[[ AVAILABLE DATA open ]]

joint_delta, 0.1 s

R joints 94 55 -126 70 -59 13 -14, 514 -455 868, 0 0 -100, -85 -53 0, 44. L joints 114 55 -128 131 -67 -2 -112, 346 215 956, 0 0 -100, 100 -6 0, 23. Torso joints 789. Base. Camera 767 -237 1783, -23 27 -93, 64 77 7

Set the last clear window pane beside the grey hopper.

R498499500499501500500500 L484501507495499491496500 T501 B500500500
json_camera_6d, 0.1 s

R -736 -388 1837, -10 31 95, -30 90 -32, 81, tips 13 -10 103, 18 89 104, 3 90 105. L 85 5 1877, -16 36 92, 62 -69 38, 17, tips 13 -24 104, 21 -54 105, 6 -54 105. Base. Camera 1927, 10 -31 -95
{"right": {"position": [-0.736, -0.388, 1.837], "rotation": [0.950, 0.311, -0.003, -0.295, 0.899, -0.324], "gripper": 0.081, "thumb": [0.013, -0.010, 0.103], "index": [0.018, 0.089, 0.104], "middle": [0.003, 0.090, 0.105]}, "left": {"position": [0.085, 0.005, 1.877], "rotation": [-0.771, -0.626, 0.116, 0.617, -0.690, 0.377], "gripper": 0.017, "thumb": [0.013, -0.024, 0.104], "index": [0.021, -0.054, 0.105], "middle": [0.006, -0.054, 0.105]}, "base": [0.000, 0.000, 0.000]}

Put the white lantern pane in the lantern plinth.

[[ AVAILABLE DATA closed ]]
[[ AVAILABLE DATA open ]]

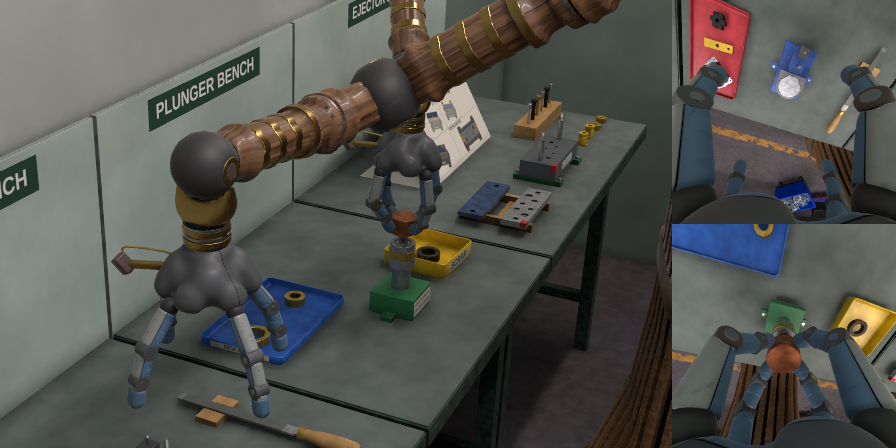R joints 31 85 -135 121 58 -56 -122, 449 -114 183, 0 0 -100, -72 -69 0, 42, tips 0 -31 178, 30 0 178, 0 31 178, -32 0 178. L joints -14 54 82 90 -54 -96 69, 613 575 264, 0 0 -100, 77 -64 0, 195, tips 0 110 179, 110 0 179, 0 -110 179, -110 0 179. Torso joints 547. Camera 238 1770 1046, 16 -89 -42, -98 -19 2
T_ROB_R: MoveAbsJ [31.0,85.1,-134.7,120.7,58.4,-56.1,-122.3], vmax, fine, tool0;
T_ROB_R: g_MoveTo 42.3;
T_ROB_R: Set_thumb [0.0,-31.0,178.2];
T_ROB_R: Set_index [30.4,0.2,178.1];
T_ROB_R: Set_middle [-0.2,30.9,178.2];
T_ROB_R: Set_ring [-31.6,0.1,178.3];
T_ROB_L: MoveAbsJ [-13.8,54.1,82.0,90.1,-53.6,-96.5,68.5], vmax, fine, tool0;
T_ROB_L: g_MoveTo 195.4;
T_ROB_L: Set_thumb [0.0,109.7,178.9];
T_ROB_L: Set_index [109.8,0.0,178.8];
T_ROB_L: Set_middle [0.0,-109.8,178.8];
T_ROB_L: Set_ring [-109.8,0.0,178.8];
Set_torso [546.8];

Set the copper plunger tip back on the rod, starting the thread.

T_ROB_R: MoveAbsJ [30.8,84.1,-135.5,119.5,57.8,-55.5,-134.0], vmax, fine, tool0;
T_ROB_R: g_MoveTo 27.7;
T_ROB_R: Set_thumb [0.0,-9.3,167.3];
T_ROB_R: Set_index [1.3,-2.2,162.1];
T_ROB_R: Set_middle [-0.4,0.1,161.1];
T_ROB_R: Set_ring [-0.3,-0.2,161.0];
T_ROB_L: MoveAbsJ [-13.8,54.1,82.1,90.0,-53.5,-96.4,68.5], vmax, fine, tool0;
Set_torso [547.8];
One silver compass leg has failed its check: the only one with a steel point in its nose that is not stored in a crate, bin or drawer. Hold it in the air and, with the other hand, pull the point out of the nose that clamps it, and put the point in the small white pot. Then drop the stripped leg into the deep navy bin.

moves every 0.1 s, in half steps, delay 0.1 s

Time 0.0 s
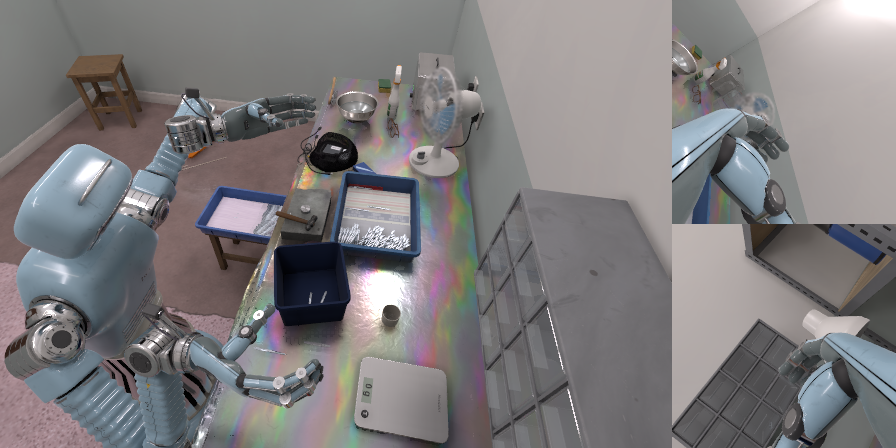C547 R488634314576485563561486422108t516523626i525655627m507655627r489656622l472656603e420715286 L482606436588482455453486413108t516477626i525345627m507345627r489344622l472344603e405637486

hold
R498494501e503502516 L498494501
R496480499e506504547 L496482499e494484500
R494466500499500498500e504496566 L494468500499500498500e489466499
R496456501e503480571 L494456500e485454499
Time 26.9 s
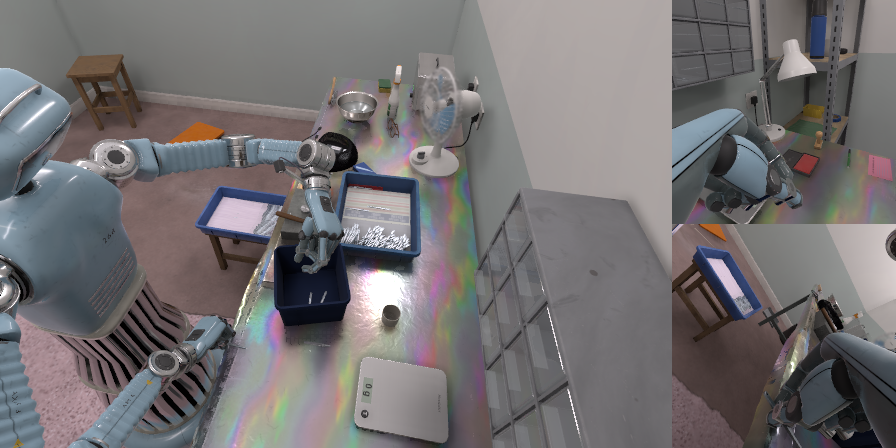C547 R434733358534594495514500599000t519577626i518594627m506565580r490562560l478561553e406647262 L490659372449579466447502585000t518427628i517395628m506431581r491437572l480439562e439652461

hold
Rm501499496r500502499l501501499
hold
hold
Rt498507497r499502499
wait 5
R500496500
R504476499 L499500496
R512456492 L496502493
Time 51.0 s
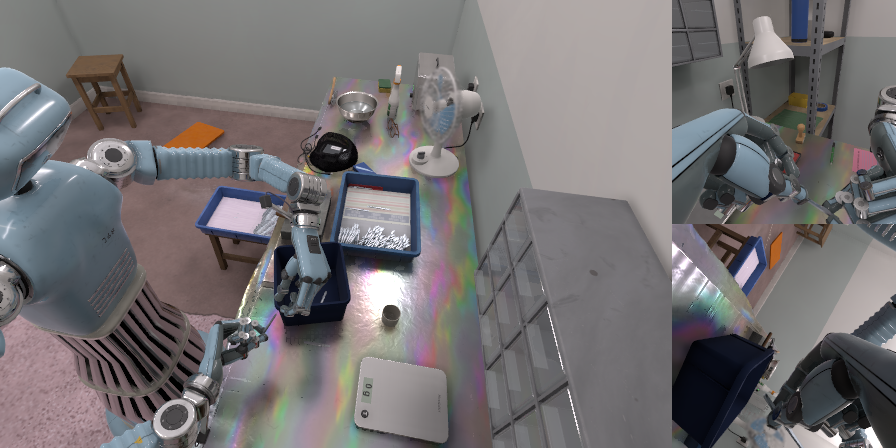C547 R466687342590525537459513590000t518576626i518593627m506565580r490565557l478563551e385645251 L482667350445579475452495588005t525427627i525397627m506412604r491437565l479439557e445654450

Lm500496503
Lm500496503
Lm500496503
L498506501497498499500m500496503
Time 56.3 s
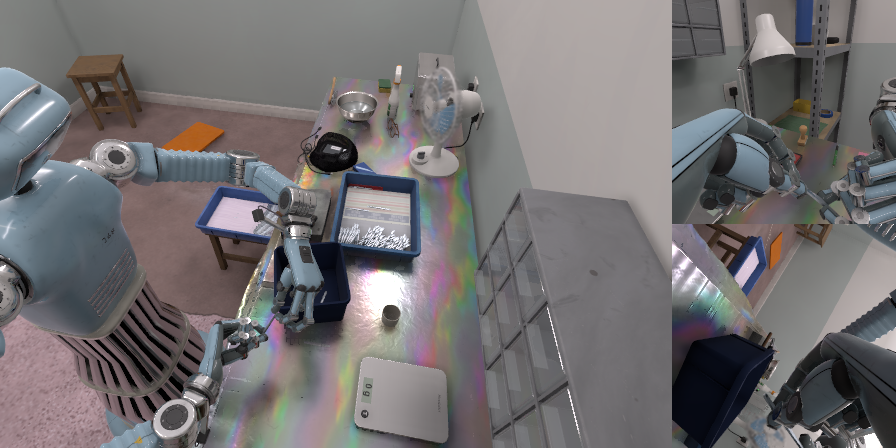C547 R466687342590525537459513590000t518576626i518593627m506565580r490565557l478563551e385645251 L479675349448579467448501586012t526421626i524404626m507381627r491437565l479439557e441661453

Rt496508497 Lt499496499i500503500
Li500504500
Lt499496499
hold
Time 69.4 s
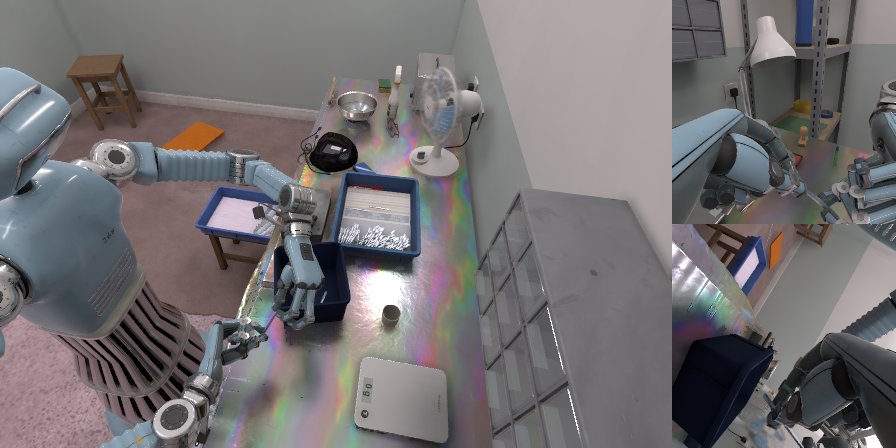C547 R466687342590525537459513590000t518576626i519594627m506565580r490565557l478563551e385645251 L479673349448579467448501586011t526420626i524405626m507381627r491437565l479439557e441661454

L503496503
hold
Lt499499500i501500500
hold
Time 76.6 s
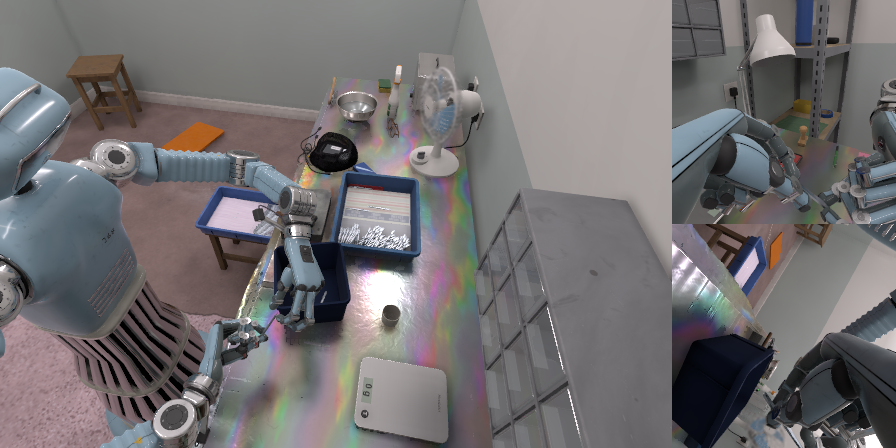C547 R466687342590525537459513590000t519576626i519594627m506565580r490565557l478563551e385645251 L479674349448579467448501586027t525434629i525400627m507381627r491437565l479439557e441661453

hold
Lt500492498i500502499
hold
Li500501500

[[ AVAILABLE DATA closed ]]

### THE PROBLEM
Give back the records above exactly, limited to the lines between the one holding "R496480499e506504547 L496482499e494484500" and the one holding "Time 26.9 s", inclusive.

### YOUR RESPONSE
R496480499e506504547 L496482499e494484500
R494466500499500498500e504496566 L494468500499500498500e489466499
R496456501e503480571 L494456500e485454499
Time 26.9 s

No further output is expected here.